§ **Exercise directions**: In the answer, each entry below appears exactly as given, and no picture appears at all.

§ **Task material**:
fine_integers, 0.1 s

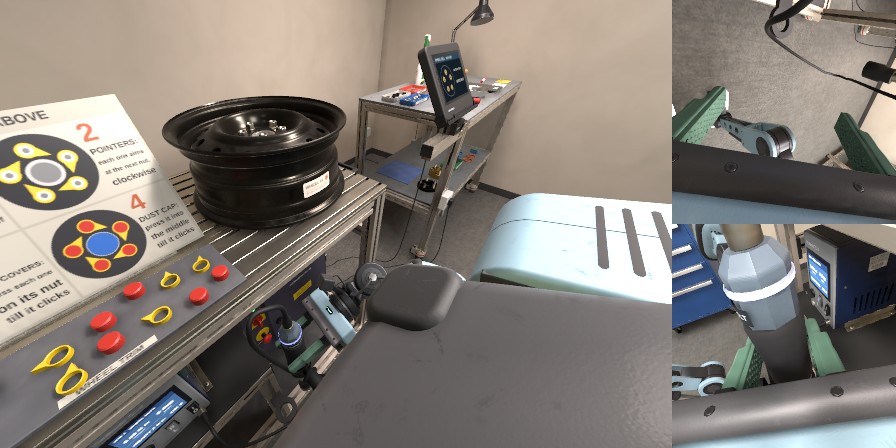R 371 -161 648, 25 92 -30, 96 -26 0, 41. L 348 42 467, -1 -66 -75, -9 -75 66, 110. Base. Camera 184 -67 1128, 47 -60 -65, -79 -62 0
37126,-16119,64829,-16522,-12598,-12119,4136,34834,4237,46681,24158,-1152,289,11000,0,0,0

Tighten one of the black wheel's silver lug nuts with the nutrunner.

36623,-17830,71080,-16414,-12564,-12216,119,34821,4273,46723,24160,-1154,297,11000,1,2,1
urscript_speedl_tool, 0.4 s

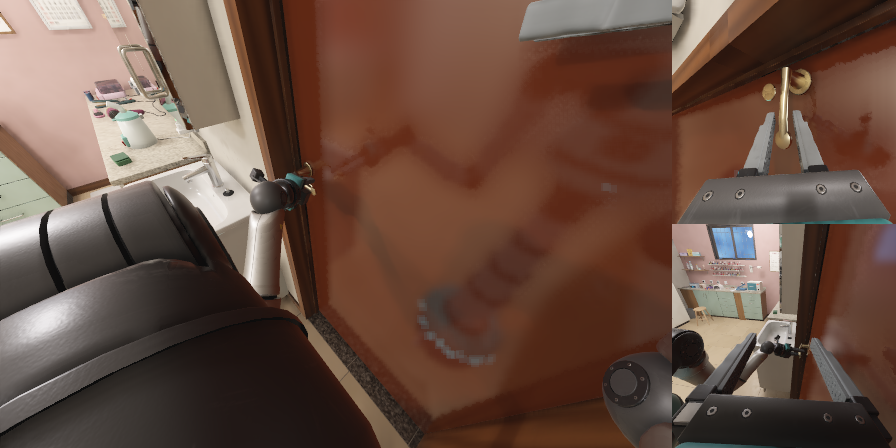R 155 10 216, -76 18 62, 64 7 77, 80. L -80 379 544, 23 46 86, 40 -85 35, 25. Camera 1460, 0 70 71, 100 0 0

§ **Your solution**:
fine_integers, 0.1 s

R 371 -161 648, 25 92 -30, 96 -26 0, 41. L 348 42 467, -1 -66 -75, -9 -75 66, 110. Base. Camera 184 -67 1128, 47 -60 -65, -79 -62 0
37126,-16119,64829,-16522,-12598,-12119,4136,34834,4237,46681,24158,-1152,289,11000,0,0,0

Tighten one of the black wheel's silver lug nuts with the nutrunner.

36623,-17830,71080,-16414,-12564,-12216,119,34821,4273,46723,24160,-1154,297,11000,1,2,1
urscript_speedl_tool, 0.4 s

R 155 10 216, -76 18 62, 64 7 77, 80. L -80 379 544, 23 46 86, 40 -85 35, 25. Camera 1460, 0 70 71, 100 0 0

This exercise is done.